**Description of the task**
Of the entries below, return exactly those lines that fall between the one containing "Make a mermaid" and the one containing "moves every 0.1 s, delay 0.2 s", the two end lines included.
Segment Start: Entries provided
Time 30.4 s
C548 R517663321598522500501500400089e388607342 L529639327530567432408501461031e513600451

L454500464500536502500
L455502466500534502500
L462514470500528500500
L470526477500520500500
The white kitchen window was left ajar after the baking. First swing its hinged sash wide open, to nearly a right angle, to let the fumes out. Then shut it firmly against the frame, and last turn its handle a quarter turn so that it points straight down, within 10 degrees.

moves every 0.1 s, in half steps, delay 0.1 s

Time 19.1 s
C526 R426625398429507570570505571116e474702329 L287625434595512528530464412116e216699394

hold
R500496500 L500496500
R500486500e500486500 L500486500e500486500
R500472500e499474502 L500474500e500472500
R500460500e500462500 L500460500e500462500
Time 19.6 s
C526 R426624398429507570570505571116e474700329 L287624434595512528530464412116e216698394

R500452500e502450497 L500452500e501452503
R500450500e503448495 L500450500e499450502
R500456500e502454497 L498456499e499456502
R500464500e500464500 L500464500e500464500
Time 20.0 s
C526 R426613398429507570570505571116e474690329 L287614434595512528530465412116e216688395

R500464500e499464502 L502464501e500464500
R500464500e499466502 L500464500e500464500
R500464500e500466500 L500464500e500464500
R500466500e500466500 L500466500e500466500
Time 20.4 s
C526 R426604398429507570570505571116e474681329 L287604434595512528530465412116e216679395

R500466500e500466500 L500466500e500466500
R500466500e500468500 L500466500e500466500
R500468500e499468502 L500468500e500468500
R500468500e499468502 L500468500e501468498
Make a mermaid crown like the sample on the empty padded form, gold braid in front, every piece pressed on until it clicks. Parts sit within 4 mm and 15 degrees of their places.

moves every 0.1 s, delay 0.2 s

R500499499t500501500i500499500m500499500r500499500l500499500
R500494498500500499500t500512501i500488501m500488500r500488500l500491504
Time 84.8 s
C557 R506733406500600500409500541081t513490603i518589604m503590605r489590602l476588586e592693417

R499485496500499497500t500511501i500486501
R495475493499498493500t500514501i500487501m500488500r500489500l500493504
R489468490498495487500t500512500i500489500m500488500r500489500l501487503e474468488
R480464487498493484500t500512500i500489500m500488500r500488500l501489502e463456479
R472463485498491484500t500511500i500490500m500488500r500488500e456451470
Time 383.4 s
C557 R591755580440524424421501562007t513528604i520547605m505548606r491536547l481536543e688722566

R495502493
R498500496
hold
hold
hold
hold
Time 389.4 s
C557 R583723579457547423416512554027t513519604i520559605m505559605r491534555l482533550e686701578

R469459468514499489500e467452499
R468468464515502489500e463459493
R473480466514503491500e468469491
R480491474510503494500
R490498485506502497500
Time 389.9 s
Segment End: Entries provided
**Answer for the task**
Make a mermaid crown like the sample on the empty padded form, gold braid in front, every piece pressed on until it clicks. Parts sit within 4 mm and 15 degrees of their places.

moves every 0.1 s, delay 0.2 s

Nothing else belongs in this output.